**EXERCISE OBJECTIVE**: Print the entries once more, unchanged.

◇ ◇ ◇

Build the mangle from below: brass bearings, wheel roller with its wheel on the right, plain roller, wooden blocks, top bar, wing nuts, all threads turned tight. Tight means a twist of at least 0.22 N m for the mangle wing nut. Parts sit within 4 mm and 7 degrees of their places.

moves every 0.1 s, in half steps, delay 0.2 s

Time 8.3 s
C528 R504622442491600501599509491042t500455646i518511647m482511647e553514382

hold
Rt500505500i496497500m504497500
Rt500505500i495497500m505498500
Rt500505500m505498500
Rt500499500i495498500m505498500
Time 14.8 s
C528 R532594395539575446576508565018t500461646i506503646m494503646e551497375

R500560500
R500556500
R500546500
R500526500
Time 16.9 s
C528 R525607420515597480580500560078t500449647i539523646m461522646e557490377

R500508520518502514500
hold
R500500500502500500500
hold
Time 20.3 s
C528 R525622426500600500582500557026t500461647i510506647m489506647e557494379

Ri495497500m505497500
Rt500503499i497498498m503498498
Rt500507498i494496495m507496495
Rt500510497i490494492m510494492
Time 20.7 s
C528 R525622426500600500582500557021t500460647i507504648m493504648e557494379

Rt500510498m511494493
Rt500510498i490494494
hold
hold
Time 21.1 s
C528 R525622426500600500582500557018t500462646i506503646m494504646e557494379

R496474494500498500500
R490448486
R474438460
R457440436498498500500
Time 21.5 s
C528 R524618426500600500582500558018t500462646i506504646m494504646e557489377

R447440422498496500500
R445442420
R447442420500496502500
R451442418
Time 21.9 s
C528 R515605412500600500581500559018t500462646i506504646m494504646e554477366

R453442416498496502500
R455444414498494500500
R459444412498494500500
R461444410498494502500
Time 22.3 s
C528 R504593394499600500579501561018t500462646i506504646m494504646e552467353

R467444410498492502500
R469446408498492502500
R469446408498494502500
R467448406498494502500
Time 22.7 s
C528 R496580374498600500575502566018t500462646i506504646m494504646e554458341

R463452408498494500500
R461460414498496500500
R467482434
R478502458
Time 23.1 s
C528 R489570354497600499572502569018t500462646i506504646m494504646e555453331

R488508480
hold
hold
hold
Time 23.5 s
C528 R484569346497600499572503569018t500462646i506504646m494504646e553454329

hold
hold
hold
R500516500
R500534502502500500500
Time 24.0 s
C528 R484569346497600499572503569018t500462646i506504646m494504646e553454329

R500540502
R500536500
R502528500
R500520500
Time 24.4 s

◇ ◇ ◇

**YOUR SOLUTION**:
Build the mangle from below: brass bearings, wheel roller with its wheel on the right, plain roller, wooden blocks, top bar, wing nuts, all threads turned tight. Tight means a twist of at least 0.22 N m for the mangle wing nut. Parts sit within 4 mm and 7 degrees of their places.

moves every 0.1 s, in half steps, delay 0.2 s

Time 8.3 s
C528 R504622442491600501599509491042t500455646i518511647m482511647e553514382

hold
Rt500505500i496497500m504497500
Rt500505500i495497500m505498500
Rt500505500m505498500
Rt500499500i495498500m505498500
Time 14.8 s
C528 R532594395539575446576508565018t500461646i506503646m494503646e551497375

R500560500
R500556500
R500546500
R500526500
Time 16.9 s
C528 R525607420515597480580500560078t500449647i539523646m461522646e557490377

R500508520518502514500
hold
R500500500502500500500
hold
Time 20.3 s
C528 R525622426500600500582500557026t500461647i510506647m489506647e557494379

Ri495497500m505497500
Rt500503499i497498498m503498498
Rt500507498i494496495m507496495
Rt500510497i490494492m510494492
Time 20.7 s
C528 R525622426500600500582500557021t500460647i507504648m493504648e557494379

Rt500510498m511494493
Rt500510498i490494494
hold
hold
Time 21.1 s
C528 R525622426500600500582500557018t500462646i506503646m494504646e557494379

R496474494500498500500
R490448486
R474438460
R457440436498498500500
Time 21.5 s
C528 R524618426500600500582500558018t500462646i506504646m494504646e557489377

R447440422498496500500
R445442420
R447442420500496502500
R451442418
Time 21.9 s
C528 R515605412500600500581500559018t500462646i506504646m494504646e554477366

R453442416498496502500
R455444414498494500500
R459444412498494500500
R461444410498494502500
Time 22.3 s
C528 R504593394499600500579501561018t500462646i506504646m494504646e552467353

R467444410498492502500
R469446408498492502500
R469446408498494502500
R467448406498494502500
Time 22.7 s
C528 R496580374498600500575502566018t500462646i506504646m494504646e554458341

R463452408498494500500
R461460414498496500500
R467482434
R478502458
Time 23.1 s
C528 R489570354497600499572502569018t500462646i506504646m494504646e555453331

R488508480
hold
hold
hold
Time 23.5 s
C528 R484569346497600499572503569018t500462646i506504646m494504646e553454329

hold
hold
hold
R500516500
R500534502502500500500
Time 24.0 s
C528 R484569346497600499572503569018t500462646i506504646m494504646e553454329

R500540502
R500536500
R502528500
R500520500
Time 24.4 s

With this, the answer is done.